Their aren't likely to be many options open besides Israel for a larger surviving East European Jewry to go to. Now thats not to say that the entire larger surviving population of Jewish Eastern Europe would just pick up for Israel. Some might stay behind and some might head west but overall if immigration quotas didn't come down after the Holocaust, whats going to make them come down in a timeline where the Holocaust was aborted? (Plus Israel wouldn't just have an expanded European population to pick from but also the same Middle Eastern Jews that immigrated en mass in the mainstream timeline, probably with a much larger share of Persian Jews assuming the Soviets outright took over Iran.)

re: Soviets and Israel: I doubt that whatever Israel does form in the altered timeline would be pro-Soviet. The Jewish leadership in the Mandate isn't different in the new timeline, they just have more information about the future. Ben-Gurion and his government in the mainstream timeline were consistently committed to keeping the communist party out of all coalition governments that he formed. Why would that change here?
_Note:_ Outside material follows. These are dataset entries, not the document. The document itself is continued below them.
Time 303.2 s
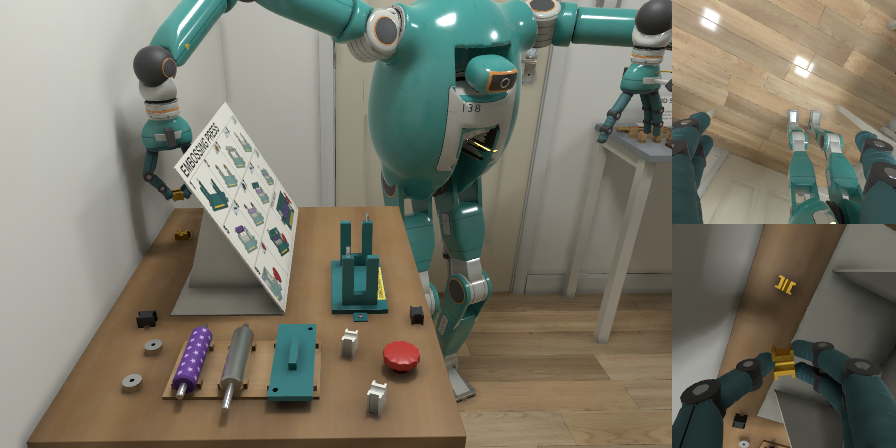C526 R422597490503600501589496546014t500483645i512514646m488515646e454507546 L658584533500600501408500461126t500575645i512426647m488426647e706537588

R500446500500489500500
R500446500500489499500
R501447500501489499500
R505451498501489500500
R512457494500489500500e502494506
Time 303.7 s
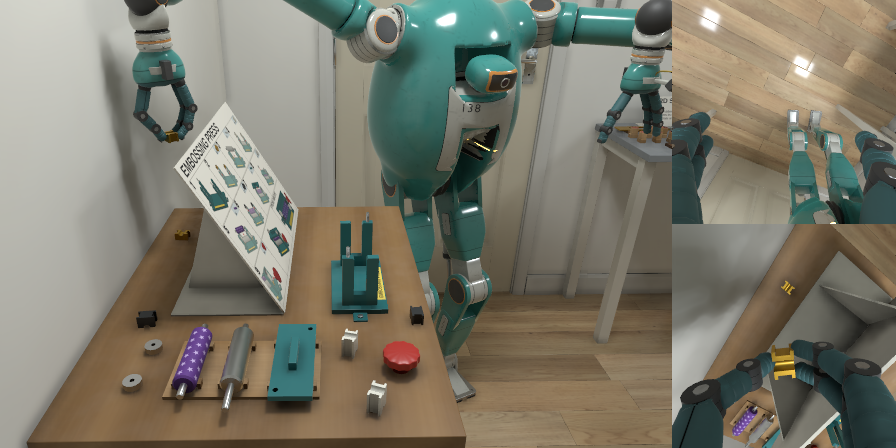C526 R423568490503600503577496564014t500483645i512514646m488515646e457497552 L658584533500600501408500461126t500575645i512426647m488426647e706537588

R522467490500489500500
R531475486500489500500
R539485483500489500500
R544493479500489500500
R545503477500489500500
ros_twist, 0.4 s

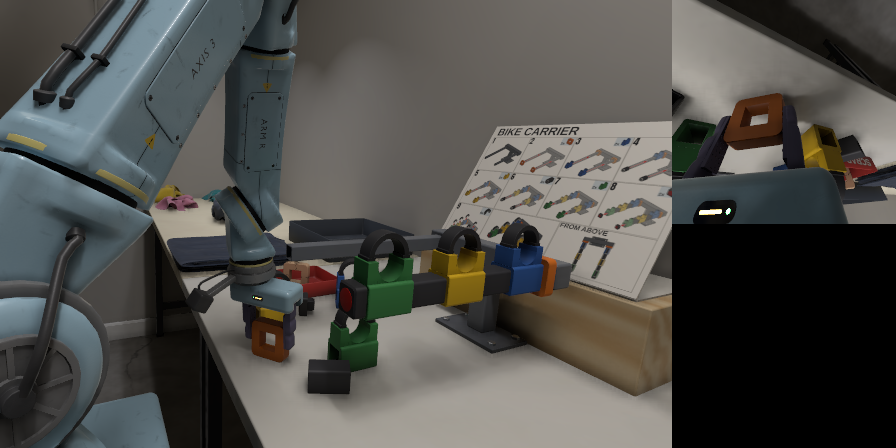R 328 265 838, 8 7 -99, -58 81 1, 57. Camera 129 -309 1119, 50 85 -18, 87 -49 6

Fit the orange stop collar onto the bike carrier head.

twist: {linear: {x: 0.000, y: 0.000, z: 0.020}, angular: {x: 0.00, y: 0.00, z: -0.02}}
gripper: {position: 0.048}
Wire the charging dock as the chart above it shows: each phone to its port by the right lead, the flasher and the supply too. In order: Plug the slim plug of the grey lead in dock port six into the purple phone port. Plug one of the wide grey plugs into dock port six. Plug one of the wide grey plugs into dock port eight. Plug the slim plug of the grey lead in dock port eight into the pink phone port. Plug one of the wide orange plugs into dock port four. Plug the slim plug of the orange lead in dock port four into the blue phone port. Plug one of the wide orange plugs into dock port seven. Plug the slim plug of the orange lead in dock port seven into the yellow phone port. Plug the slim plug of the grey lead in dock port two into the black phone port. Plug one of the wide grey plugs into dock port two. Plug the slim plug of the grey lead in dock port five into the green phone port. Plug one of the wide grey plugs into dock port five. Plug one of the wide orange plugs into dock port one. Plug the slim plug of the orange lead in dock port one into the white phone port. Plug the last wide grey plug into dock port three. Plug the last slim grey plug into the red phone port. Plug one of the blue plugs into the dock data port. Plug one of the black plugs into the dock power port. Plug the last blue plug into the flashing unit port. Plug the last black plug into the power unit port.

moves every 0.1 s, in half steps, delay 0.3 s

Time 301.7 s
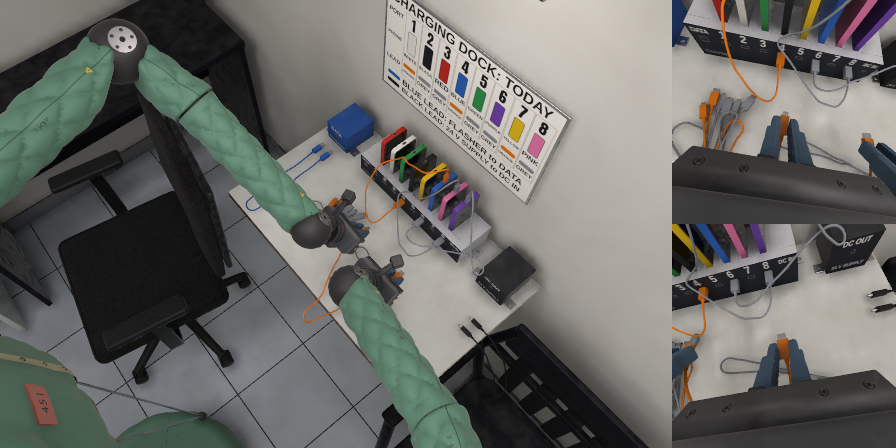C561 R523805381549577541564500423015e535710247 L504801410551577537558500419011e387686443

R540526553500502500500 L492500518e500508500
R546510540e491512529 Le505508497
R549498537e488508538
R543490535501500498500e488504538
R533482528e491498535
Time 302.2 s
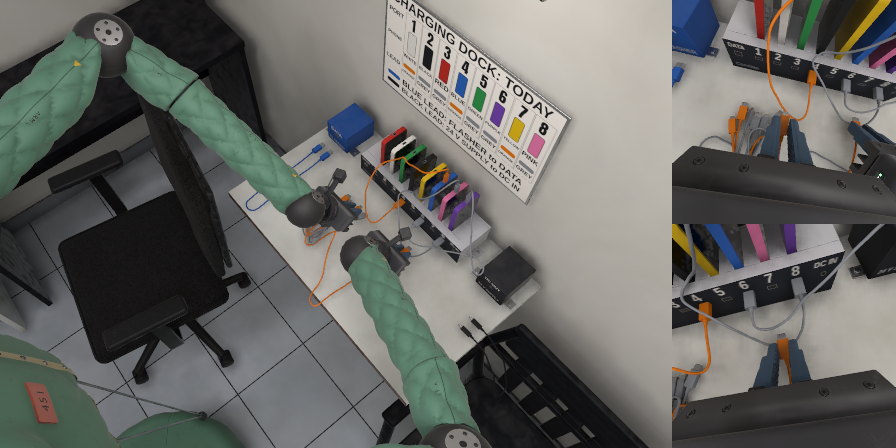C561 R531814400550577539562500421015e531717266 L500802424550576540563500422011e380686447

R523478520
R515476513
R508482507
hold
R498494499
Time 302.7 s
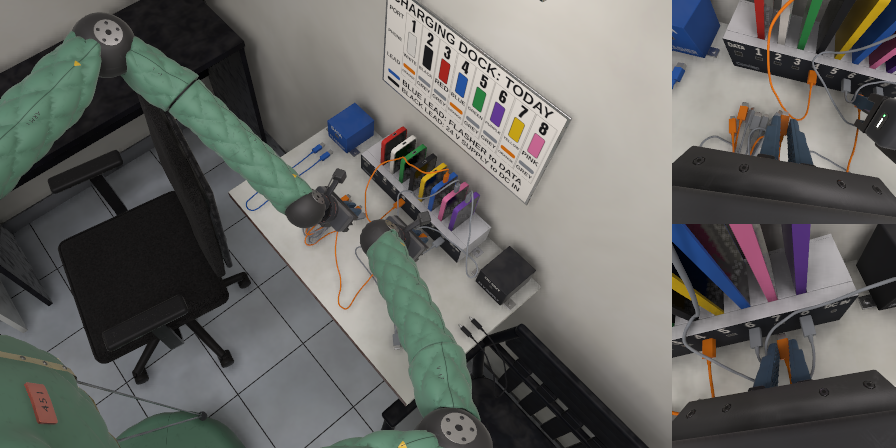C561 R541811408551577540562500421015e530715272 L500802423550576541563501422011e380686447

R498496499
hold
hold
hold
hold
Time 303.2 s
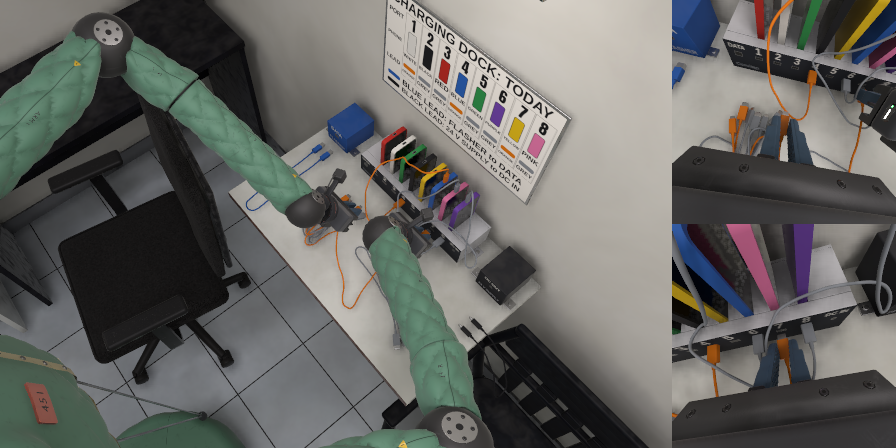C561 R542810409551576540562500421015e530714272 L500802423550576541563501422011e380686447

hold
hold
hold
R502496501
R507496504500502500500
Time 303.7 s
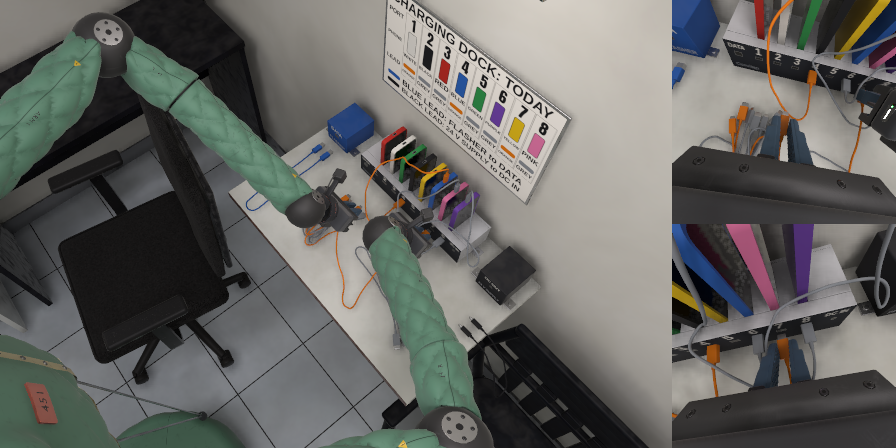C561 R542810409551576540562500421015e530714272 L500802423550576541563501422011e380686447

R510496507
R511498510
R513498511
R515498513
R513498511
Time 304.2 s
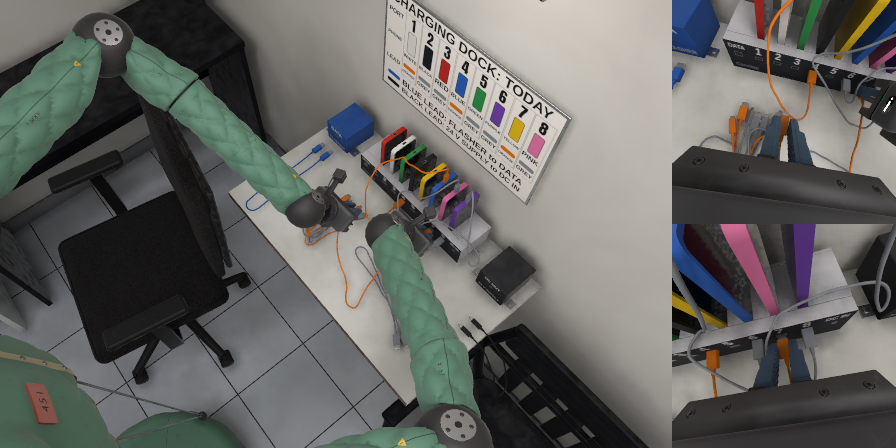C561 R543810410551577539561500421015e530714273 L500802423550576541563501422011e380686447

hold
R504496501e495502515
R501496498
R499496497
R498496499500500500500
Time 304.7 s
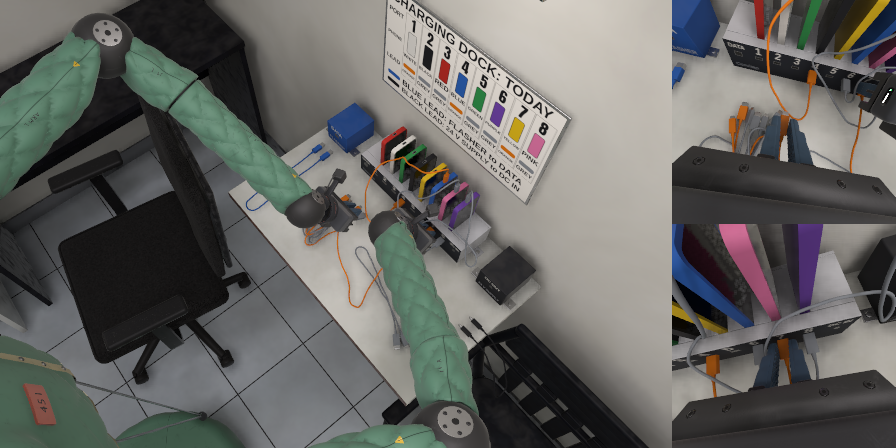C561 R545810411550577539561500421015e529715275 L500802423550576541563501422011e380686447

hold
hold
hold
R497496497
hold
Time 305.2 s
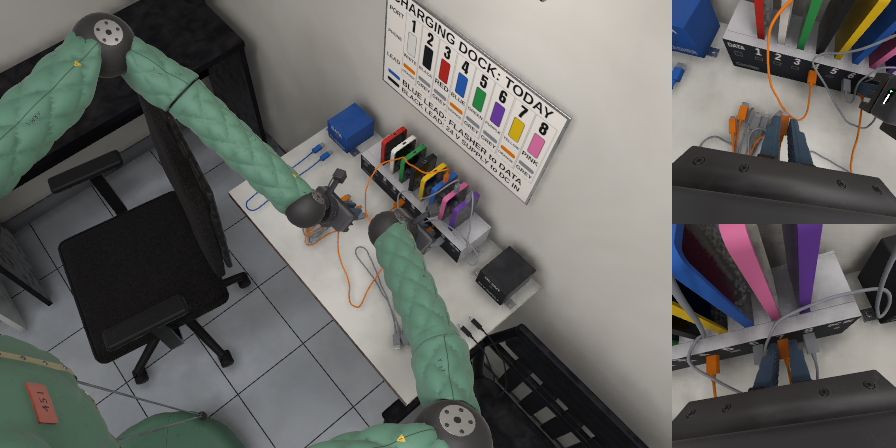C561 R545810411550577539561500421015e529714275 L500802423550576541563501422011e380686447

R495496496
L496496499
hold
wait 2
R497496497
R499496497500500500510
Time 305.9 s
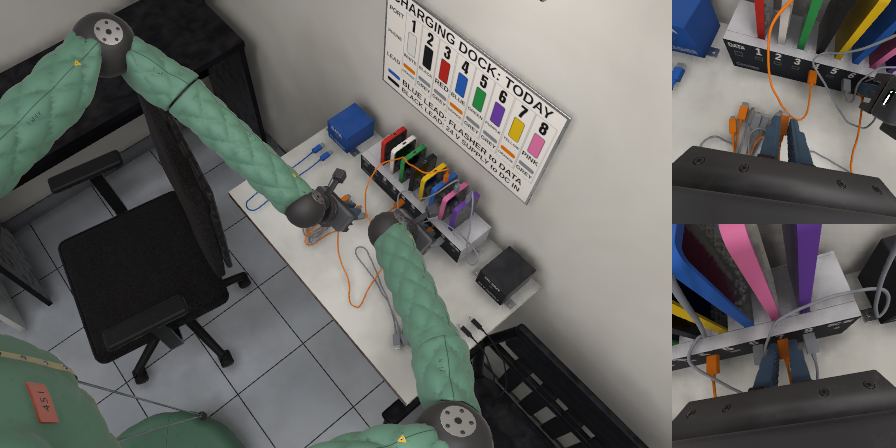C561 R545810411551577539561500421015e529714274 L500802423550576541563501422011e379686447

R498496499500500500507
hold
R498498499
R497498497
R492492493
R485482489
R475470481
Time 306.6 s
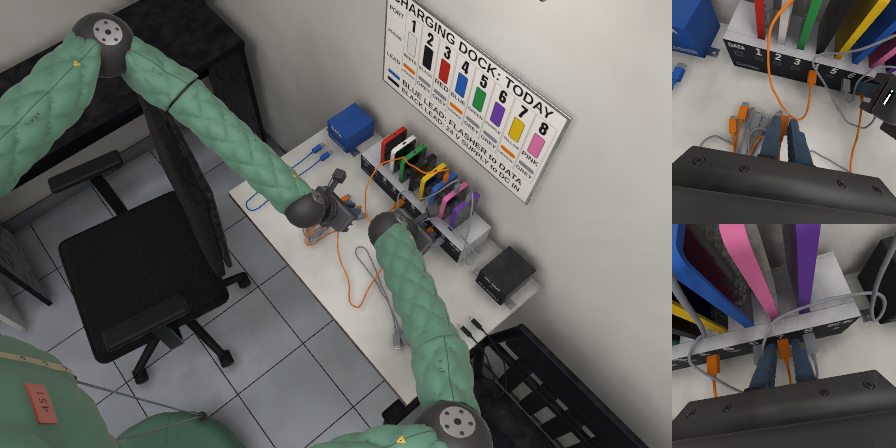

As for the Arabs and the West, the United States and Britain would probably want to have some sort of a Middle Eastern NATO (I think thats what Eisenhower had in mind in the mainstream timeline) if there are actually any independent Arabs states besides Saudi Arabia in the new timeline. The question again is whether the creation of Israel could be stopped in the new timeline and what happens if it isn't. I don't think it could be short of a massive troop commitment on the part of Britain and with the Soviets on the move everywhere, how are they going to swing that? The story hints that they aren't able to do that; how would civil war level fighting in the Mandate be able to break out and sustain itself in 1944 if the British have enough troops on the ground to nip it in the bud? Its possible that later on, once the war and post-war scene is settled that they could do something but by that time there'd be an Israel on the ground. So then the question is what to do about it. The US and Britain could settle on Israel as a Mideast Switzerland, a neutral territory where the two sides in the Cold War can intrigue against each other over coffee in the oceanside cafes without trying to lean the country one way or the other. Or they could actively force the Arab states who now have much more of a constrained playing field to maneuver in to accept the situation as it is and be part of an alliance with Israel in it. There is also the possibility that the expanded Soviet borders crushes decolonization completely so that what the Arabs want isn't particularly a major concern either. Most Arab states didn't become independent till after WW2; who's to say that they are independent at all here? Its not even just the situation with the Soviets that can effect that but also the knowledge of the future. Given that the trilogy started with an armada heading off to battle a Caliphate, who from the future would recommend that the Mideast region be allowed to develop without a heavy hand to steer things along to a different conclusion?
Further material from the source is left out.